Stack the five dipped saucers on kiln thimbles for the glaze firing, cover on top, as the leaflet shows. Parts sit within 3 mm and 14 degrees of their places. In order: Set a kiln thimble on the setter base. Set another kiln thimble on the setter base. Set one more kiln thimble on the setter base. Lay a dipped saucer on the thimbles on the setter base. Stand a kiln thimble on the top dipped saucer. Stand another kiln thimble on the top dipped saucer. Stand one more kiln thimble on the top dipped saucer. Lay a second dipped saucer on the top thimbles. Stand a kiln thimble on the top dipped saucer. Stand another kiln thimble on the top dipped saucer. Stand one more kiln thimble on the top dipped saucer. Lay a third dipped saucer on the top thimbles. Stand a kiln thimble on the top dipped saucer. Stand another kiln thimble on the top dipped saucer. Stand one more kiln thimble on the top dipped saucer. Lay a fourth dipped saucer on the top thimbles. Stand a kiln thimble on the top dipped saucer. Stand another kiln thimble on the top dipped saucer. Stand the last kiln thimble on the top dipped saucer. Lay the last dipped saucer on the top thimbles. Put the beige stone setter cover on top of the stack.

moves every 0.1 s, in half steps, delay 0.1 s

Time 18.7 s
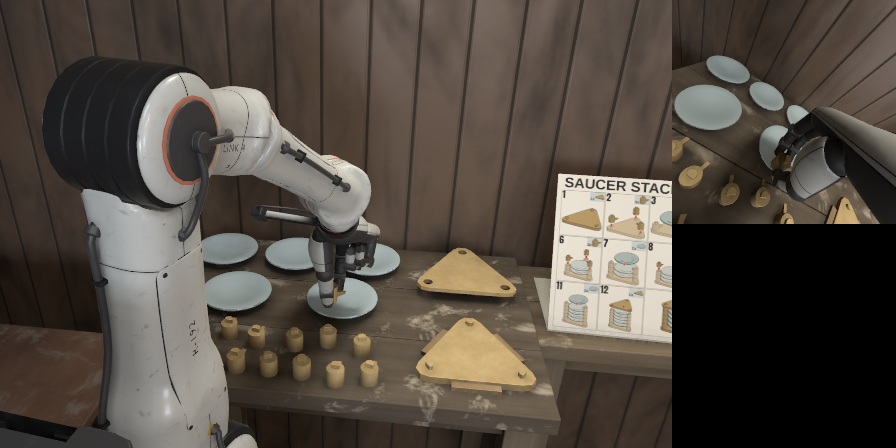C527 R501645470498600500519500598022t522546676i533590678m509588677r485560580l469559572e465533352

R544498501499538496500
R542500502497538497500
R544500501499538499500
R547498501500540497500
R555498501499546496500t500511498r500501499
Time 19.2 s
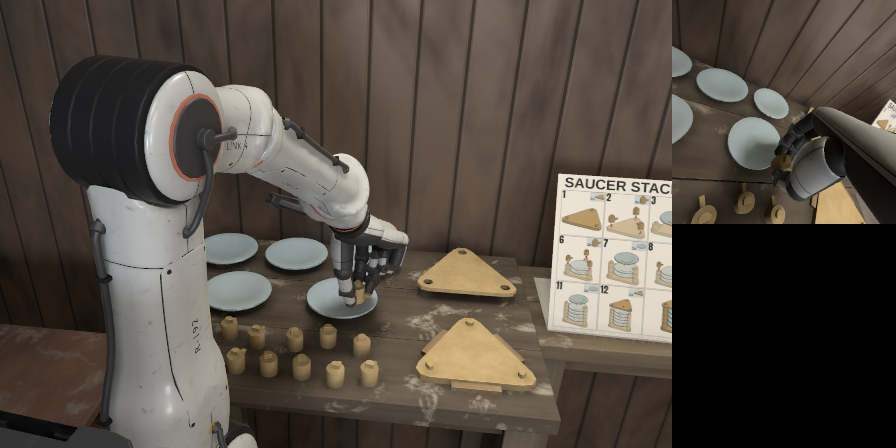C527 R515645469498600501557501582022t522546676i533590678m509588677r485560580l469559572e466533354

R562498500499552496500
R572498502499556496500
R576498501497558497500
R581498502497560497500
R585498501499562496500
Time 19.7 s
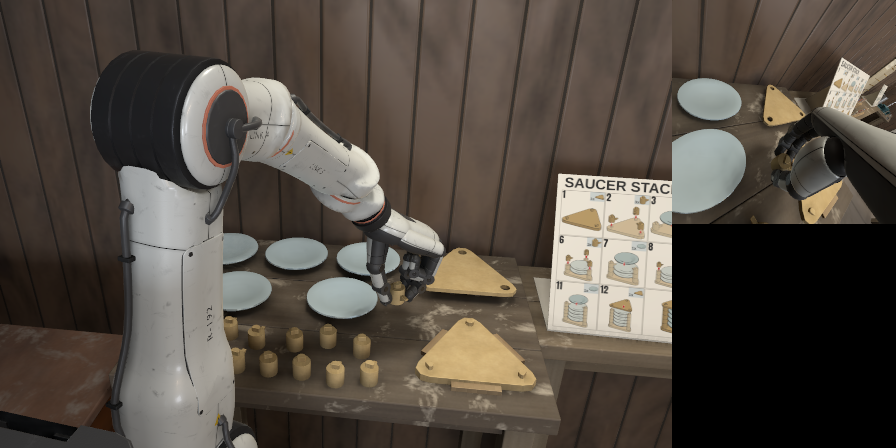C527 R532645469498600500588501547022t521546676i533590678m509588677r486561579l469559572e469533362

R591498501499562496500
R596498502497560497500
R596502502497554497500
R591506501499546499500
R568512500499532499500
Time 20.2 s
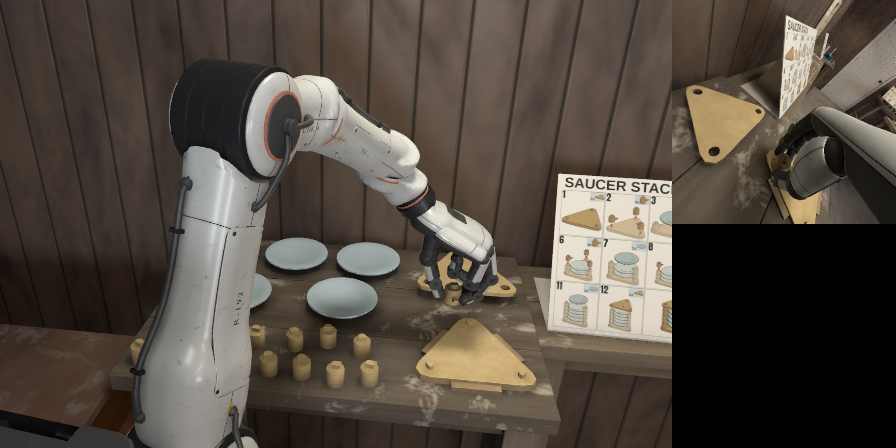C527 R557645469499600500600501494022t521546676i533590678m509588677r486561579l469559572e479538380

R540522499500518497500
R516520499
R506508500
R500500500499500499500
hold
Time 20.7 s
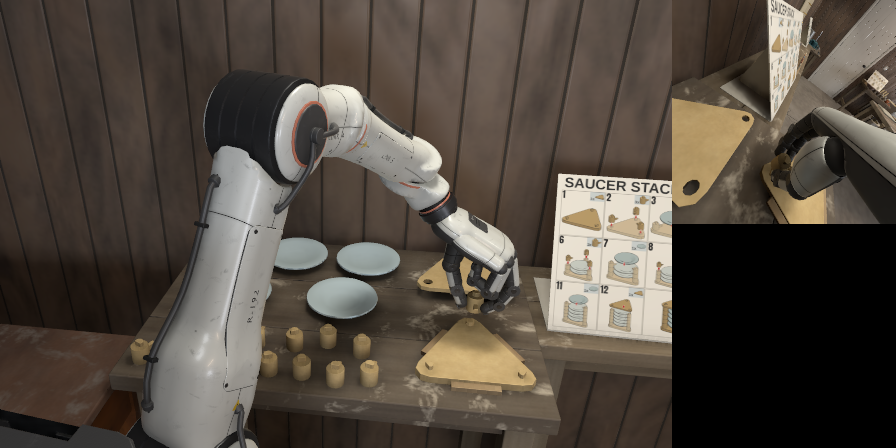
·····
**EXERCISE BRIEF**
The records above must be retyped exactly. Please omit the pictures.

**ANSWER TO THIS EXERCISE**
Stack the five dipped saucers on kiln thimbles for the glaze firing, cover on top, as the leaflet shows. Parts sit within 3 mm and 14 degrees of their places. In order: Set a kiln thimble on the setter base. Set another kiln thimble on the setter base. Set one more kiln thimble on the setter base. Lay a dipped saucer on the thimbles on the setter base. Stand a kiln thimble on the top dipped saucer. Stand another kiln thimble on the top dipped saucer. Stand one more kiln thimble on the top dipped saucer. Lay a second dipped saucer on the top thimbles. Stand a kiln thimble on the top dipped saucer. Stand another kiln thimble on the top dipped saucer. Stand one more kiln thimble on the top dipped saucer. Lay a third dipped saucer on the top thimbles. Stand a kiln thimble on the top dipped saucer. Stand another kiln thimble on the top dipped saucer. Stand one more kiln thimble on the top dipped saucer. Lay a fourth dipped saucer on the top thimbles. Stand a kiln thimble on the top dipped saucer. Stand another kiln thimble on the top dipped saucer. Stand the last kiln thimble on the top dipped saucer. Lay the last dipped saucer on the top thimbles. Put the beige stone setter cover on top of the stack.

moves every 0.1 s, in half steps, delay 0.1 s

Time 18.7 s
C527 R501645470498600500519500598022t522546676i533590678m509588677r485560580l469559572e465533352

R544498501499538496500
R542500502497538497500
R544500501499538499500
R547498501500540497500
R555498501499546496500t500511498r500501499
Time 19.2 s
C527 R515645469498600501557501582022t522546676i533590678m509588677r485560580l469559572e466533354

R562498500499552496500
R572498502499556496500
R576498501497558497500
R581498502497560497500
R585498501499562496500
Time 19.7 s
C527 R532645469498600500588501547022t521546676i533590678m509588677r486561579l469559572e469533362

R591498501499562496500
R596498502497560497500
R596502502497554497500
R591506501499546499500
R568512500499532499500
Time 20.2 s
C527 R557645469499600500600501494022t521546676i533590678m509588677r486561579l469559572e479538380

R540522499500518497500
R516520499
R506508500
R500500500499500499500
hold
Time 20.7 s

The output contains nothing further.